理由を聞いて、不本意ながらも了承の声が惣次郎から聞こえた。



「………むー、じゃあ、俺の小姓で」


「はん! 駄目に決まってんだろ。俺の方が格上だ。役職順だボケが」


「えええ?! 土方さんの小姓?! ダメダメダメ!! 璃桜、襲われちゃう!!」


「は? 何言ってんだ馬鹿、こんな餓鬼襲うわけないだろ」



餓鬼、って言われた。私、これでも19歳なんだけどな。惣次郎と同い年なんだけどな。


と言うか。さっきから気になっていたことがある。



「あのぅ、」


「あ?」


「何、璃桜」



若干つかみ合いに発展していた二人が、同時にこちらを向いた。



「…………惣次郎のこと、そうじ、って呼んでますよね? 何で?」



至極簡単に、土方さんが答える。



「ああ、こいつは、総司だ」


「あ、ごめん璃桜、言ってなかったよね」



え、待ってよ。



「そうじ、って………、」



嫌だ、嘘。

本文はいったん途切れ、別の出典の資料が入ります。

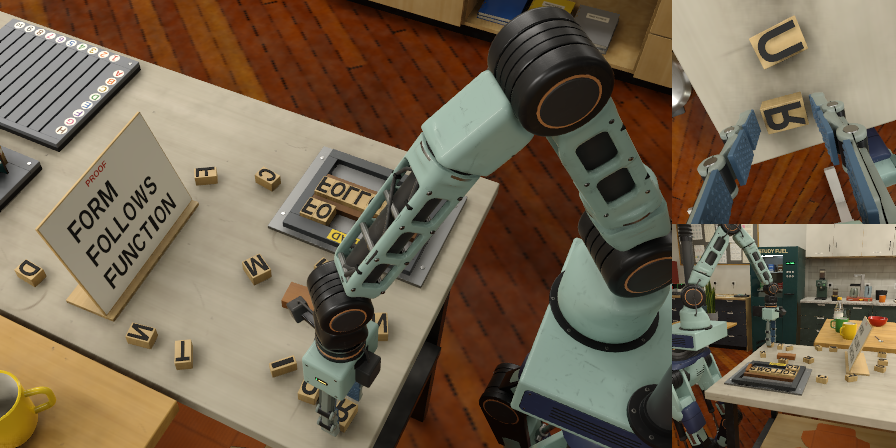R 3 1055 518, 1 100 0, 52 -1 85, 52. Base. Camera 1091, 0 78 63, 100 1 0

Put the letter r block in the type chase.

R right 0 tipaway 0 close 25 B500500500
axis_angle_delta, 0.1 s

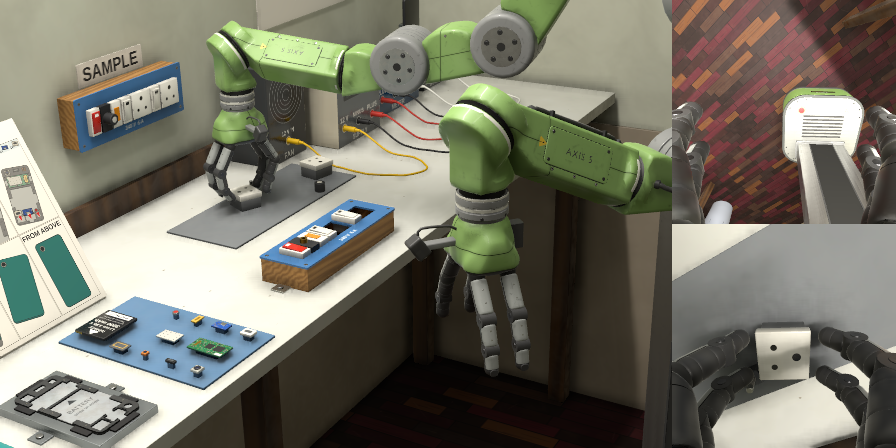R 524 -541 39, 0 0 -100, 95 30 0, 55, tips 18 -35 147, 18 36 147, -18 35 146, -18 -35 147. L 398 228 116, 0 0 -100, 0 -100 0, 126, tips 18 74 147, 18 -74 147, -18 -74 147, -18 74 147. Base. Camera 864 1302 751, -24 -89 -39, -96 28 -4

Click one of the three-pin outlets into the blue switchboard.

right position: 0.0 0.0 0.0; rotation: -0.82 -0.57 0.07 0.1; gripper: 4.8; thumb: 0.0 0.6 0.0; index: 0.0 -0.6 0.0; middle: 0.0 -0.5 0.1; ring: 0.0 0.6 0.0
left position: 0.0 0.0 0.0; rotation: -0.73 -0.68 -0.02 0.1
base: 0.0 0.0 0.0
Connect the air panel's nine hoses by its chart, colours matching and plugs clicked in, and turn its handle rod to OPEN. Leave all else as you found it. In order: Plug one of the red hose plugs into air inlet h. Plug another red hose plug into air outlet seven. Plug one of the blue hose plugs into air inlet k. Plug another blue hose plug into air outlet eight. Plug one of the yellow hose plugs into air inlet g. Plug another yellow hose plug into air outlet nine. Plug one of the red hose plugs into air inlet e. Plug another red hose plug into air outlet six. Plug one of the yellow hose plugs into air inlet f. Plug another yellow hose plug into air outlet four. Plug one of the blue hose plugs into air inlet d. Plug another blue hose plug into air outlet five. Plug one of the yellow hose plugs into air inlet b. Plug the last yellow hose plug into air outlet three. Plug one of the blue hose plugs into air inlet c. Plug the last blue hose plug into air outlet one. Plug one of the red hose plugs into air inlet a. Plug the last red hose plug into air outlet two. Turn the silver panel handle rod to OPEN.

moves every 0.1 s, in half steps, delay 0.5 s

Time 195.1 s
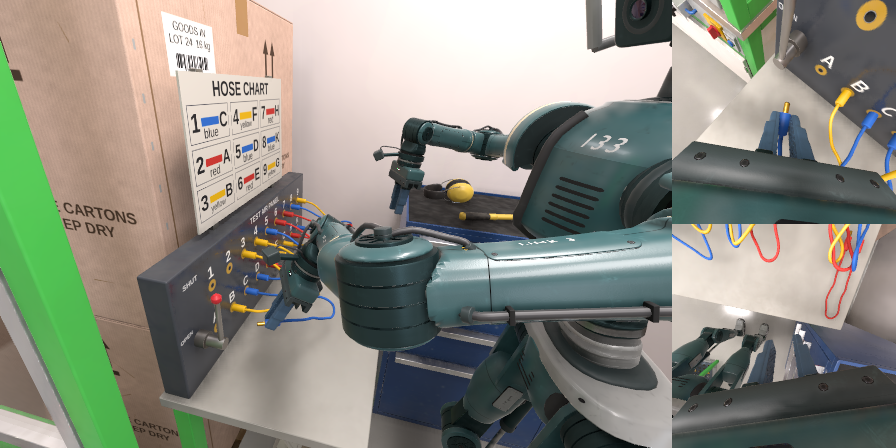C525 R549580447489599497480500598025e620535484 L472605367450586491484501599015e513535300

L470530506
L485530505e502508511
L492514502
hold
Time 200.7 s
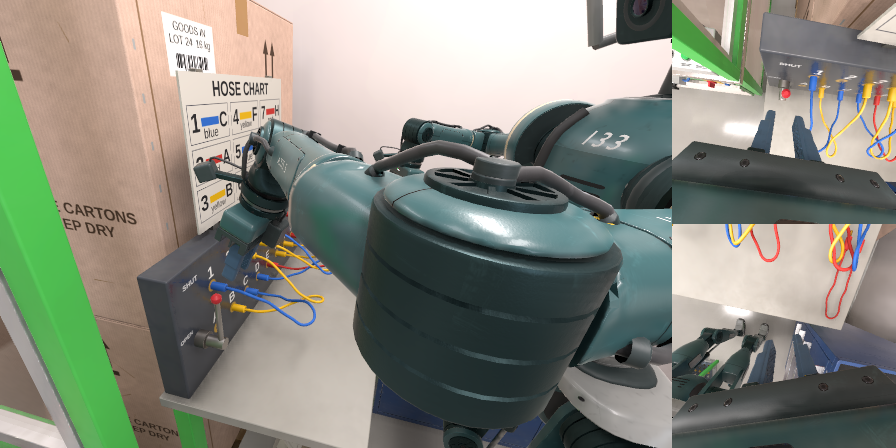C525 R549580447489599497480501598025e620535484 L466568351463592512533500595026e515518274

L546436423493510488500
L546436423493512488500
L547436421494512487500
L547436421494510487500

そんなの、あるはずないじゃない。

ここにきて、新撰組について勉強していた自分も、自分の知識も、呪いたくなる。



「うん、俺、ここに来てから名前変わったんだよ。今の名前は、」



止めて、聞きたくない。聞いてしまったら、もう、平穏に暮らせる微かな望みさえなくなってしまう。


私の願い虚しく、惣次郎が、口を開く。

落とされた、言葉は。




「………………沖田、総司だよ」




今、最も聞きたくなかった、その名だった。

嫌だ、そんなの嫌だよ。

そうちゃんが、私の双子の兄が、沖田総司?



ぐらりと、今日最大の眩暈が私を襲う。



「そんなの、嘘………………」


「え、璃桜?!」


「おい、どうした?!!」




焦る二人がぼやけていく。



「…………っ、」




受け止めきれない真実に覆いかぶさられ、闇に吸い込まれていった。